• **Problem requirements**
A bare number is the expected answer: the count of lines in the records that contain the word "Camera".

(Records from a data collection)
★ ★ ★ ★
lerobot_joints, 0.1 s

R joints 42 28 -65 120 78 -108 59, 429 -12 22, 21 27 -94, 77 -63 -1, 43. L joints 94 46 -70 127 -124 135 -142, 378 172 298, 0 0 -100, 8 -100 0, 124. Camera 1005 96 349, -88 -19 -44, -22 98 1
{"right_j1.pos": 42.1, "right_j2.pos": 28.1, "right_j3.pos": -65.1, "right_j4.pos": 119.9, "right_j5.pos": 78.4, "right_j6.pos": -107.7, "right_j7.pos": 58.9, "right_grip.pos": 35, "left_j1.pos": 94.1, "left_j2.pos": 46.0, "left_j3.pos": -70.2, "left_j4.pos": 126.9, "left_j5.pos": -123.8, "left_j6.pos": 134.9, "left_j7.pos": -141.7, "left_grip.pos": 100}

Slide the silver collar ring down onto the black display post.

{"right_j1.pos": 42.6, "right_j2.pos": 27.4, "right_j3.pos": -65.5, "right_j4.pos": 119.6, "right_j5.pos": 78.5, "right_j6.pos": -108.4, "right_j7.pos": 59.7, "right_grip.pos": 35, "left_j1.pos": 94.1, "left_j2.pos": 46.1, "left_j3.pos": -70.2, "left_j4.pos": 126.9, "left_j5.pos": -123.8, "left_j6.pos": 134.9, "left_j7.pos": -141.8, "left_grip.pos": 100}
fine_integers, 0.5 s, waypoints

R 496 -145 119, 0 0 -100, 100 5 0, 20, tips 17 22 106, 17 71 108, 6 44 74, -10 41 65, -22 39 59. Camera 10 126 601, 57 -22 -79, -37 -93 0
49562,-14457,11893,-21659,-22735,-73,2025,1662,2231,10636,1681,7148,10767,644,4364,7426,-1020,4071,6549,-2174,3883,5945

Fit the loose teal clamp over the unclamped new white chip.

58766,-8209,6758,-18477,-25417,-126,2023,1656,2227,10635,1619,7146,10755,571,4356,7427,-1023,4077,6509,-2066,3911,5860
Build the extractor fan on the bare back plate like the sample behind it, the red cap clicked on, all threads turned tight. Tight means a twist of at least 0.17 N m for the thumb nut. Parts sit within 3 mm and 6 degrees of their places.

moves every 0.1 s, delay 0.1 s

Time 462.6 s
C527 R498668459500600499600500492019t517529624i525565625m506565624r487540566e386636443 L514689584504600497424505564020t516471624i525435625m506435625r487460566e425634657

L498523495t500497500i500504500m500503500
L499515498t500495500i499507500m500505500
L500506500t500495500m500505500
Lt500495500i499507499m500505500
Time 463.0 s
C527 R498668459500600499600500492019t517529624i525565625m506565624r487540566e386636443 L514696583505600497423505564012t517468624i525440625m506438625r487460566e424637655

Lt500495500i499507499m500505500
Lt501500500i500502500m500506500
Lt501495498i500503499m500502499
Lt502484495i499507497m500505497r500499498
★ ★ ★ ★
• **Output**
2